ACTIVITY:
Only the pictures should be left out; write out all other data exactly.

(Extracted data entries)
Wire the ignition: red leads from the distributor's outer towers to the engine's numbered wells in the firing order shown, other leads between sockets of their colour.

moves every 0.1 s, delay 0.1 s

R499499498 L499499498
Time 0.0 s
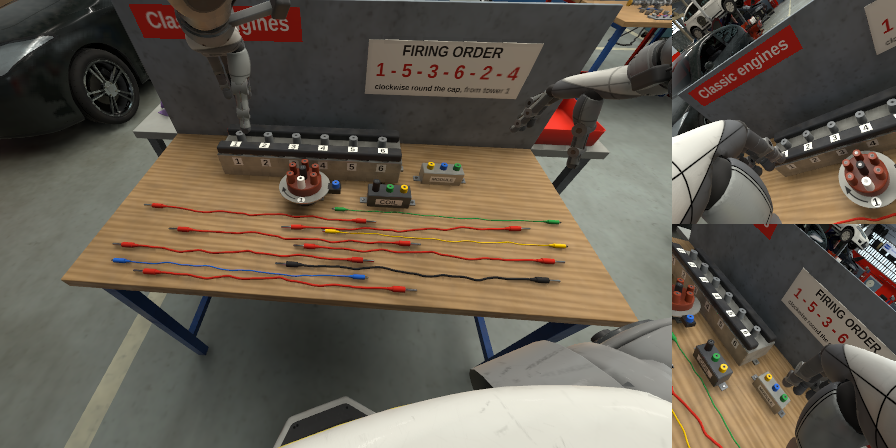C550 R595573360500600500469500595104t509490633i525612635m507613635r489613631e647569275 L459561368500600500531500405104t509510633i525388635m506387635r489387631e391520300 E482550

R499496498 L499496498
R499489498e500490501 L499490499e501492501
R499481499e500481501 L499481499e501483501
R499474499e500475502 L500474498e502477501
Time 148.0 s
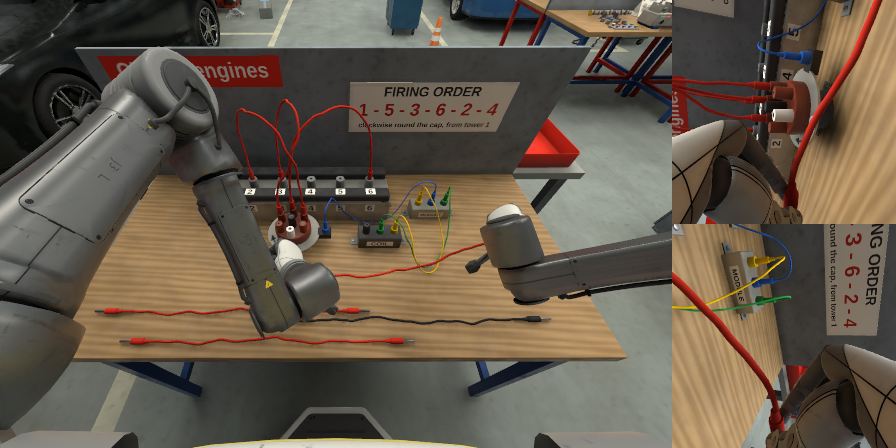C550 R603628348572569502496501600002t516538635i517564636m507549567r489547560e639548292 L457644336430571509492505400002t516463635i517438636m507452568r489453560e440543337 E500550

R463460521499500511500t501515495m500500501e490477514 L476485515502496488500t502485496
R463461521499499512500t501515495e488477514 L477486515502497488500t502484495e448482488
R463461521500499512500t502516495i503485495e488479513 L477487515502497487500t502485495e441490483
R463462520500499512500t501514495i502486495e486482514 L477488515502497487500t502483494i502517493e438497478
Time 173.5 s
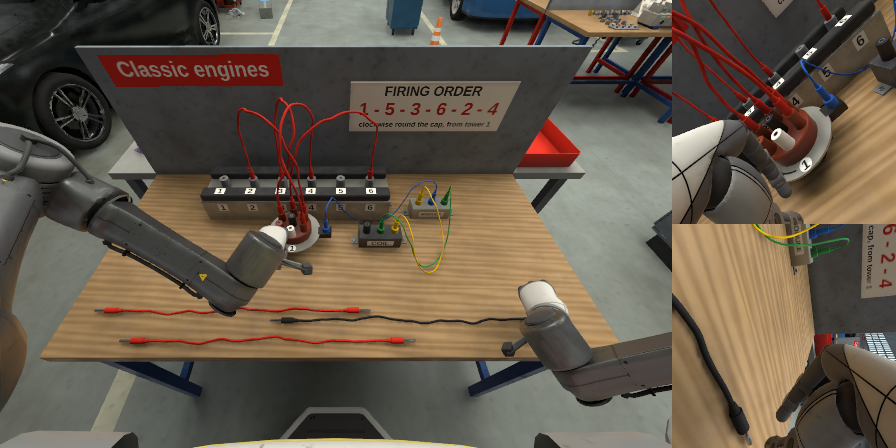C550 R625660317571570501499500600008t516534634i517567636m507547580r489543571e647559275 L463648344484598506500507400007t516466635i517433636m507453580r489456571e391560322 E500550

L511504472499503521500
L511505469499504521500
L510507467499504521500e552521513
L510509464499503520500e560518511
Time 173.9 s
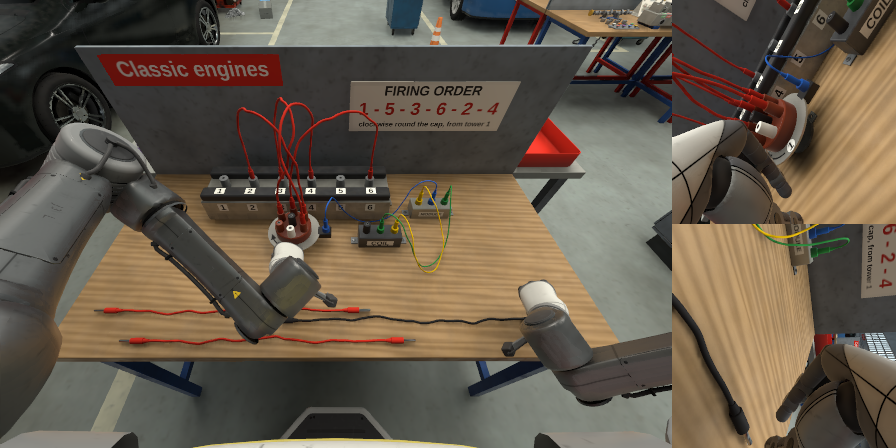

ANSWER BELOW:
Wire the ignition: red leads from the distributor's outer towers to the engine's numbered wells in the firing order shown, other leads between sockets of their colour.

moves every 0.1 s, delay 0.1 s

R499499498 L499499498
Time 0.0 s
C550 R595573360500600500469500595104t509490633i525612635m507613635r489613631e647569275 L459561368500600500531500405104t509510633i525388635m506387635r489387631e391520300 E482550

R499496498 L499496498
R499489498e500490501 L499490499e501492501
R499481499e500481501 L499481499e501483501
R499474499e500475502 L500474498e502477501
Time 148.0 s
C550 R603628348572569502496501600002t516538635i517564636m507549567r489547560e639548292 L457644336430571509492505400002t516463635i517438636m507452568r489453560e440543337 E500550

R463460521499500511500t501515495m500500501e490477514 L476485515502496488500t502485496
R463461521499499512500t501515495e488477514 L477486515502497488500t502484495e448482488
R463461521500499512500t502516495i503485495e488479513 L477487515502497487500t502485495e441490483
R463462520500499512500t501514495i502486495e486482514 L477488515502497487500t502483494i502517493e438497478
Time 173.5 s
C550 R625660317571570501499500600008t516534634i517567636m507547580r489543571e647559275 L463648344484598506500507400007t516466635i517433636m507453580r489456571e391560322 E500550

L511504472499503521500
L511505469499504521500
L510507467499504521500e552521513
L510509464499503520500e560518511
Time 173.9 s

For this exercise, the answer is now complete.